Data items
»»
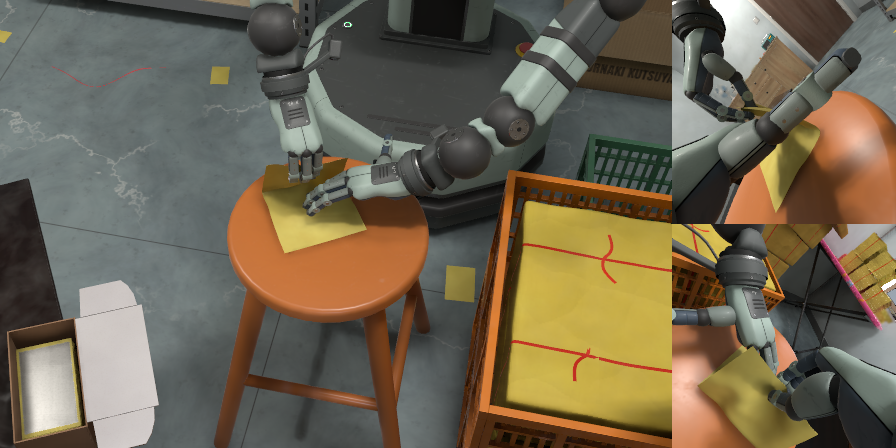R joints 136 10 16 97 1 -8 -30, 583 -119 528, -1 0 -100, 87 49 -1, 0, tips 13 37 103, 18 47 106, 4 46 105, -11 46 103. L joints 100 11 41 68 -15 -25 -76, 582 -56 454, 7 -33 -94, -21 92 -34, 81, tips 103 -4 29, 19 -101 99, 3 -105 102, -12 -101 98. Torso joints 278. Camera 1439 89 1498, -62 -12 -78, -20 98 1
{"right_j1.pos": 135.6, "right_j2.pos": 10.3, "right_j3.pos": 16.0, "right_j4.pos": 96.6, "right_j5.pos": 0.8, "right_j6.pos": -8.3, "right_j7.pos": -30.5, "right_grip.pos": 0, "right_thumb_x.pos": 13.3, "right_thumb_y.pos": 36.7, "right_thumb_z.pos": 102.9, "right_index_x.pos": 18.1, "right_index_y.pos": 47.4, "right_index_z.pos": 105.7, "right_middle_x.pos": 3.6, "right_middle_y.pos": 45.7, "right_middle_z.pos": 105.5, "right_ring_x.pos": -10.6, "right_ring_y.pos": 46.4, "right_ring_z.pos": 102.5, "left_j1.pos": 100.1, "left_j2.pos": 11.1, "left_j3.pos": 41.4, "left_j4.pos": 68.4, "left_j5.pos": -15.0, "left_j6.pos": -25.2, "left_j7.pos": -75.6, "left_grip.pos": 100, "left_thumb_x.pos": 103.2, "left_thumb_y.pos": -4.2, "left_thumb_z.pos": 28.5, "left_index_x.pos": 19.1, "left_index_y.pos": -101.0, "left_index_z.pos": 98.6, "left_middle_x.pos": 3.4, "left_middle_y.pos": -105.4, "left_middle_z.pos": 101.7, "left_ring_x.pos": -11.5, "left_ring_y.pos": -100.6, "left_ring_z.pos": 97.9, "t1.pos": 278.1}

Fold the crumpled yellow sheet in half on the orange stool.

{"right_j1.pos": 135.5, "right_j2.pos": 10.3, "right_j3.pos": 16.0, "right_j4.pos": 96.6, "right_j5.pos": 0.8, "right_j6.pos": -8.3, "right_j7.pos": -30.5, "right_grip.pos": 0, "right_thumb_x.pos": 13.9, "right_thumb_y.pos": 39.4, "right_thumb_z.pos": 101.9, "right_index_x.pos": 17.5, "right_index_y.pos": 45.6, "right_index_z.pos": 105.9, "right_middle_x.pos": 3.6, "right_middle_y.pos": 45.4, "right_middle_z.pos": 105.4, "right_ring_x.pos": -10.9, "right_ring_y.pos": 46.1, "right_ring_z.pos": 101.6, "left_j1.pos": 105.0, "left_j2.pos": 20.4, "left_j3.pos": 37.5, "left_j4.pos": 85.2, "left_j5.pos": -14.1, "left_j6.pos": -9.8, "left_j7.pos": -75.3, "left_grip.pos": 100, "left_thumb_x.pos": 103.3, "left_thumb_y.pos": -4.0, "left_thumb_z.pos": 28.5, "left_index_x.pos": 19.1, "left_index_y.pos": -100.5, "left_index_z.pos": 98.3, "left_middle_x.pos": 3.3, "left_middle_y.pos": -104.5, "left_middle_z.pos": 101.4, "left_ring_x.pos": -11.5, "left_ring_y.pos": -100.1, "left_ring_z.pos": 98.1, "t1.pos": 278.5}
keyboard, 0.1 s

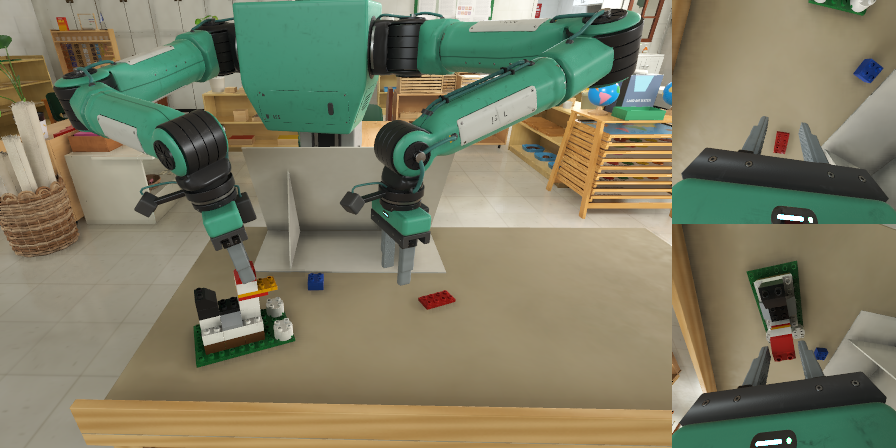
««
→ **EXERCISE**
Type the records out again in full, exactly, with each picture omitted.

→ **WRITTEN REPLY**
R joints 136 10 16 97 1 -8 -30, 583 -119 528, -1 0 -100, 87 49 -1, 0, tips 13 37 103, 18 47 106, 4 46 105, -11 46 103. L joints 100 11 41 68 -15 -25 -76, 582 -56 454, 7 -33 -94, -21 92 -34, 81, tips 103 -4 29, 19 -101 99, 3 -105 102, -12 -101 98. Torso joints 278. Camera 1439 89 1498, -62 -12 -78, -20 98 1
{"right_j1.pos": 135.6, "right_j2.pos": 10.3, "right_j3.pos": 16.0, "right_j4.pos": 96.6, "right_j5.pos": 0.8, "right_j6.pos": -8.3, "right_j7.pos": -30.5, "right_grip.pos": 0, "right_thumb_x.pos": 13.3, "right_thumb_y.pos": 36.7, "right_thumb_z.pos": 102.9, "right_index_x.pos": 18.1, "right_index_y.pos": 47.4, "right_index_z.pos": 105.7, "right_middle_x.pos": 3.6, "right_middle_y.pos": 45.7, "right_middle_z.pos": 105.5, "right_ring_x.pos": -10.6, "right_ring_y.pos": 46.4, "right_ring_z.pos": 102.5, "left_j1.pos": 100.1, "left_j2.pos": 11.1, "left_j3.pos": 41.4, "left_j4.pos": 68.4, "left_j5.pos": -15.0, "left_j6.pos": -25.2, "left_j7.pos": -75.6, "left_grip.pos": 100, "left_thumb_x.pos": 103.2, "left_thumb_y.pos": -4.2, "left_thumb_z.pos": 28.5, "left_index_x.pos": 19.1, "left_index_y.pos": -101.0, "left_index_z.pos": 98.6, "left_middle_x.pos": 3.4, "left_middle_y.pos": -105.4, "left_middle_z.pos": 101.7, "left_ring_x.pos": -11.5, "left_ring_y.pos": -100.6, "left_ring_z.pos": 97.9, "t1.pos": 278.1}

Fold the crumpled yellow sheet in half on the orange stool.

{"right_j1.pos": 135.5, "right_j2.pos": 10.3, "right_j3.pos": 16.0, "right_j4.pos": 96.6, "right_j5.pos": 0.8, "right_j6.pos": -8.3, "right_j7.pos": -30.5, "right_grip.pos": 0, "right_thumb_x.pos": 13.9, "right_thumb_y.pos": 39.4, "right_thumb_z.pos": 101.9, "right_index_x.pos": 17.5, "right_index_y.pos": 45.6, "right_index_z.pos": 105.9, "right_middle_x.pos": 3.6, "right_middle_y.pos": 45.4, "right_middle_z.pos": 105.4, "right_ring_x.pos": -10.9, "right_ring_y.pos": 46.1, "right_ring_z.pos": 101.6, "left_j1.pos": 105.0, "left_j2.pos": 20.4, "left_j3.pos": 37.5, "left_j4.pos": 85.2, "left_j5.pos": -14.1, "left_j6.pos": -9.8, "left_j7.pos": -75.3, "left_grip.pos": 100, "left_thumb_x.pos": 103.3, "left_thumb_y.pos": -4.0, "left_thumb_z.pos": 28.5, "left_index_x.pos": 19.1, "left_index_y.pos": -100.5, "left_index_z.pos": 98.3, "left_middle_x.pos": 3.3, "left_middle_y.pos": -104.5, "left_middle_z.pos": 101.4, "left_ring_x.pos": -11.5, "left_ring_y.pos": -100.1, "left_ring_z.pos": 98.1, "t1.pos": 278.5}
keyboard, 0.1 s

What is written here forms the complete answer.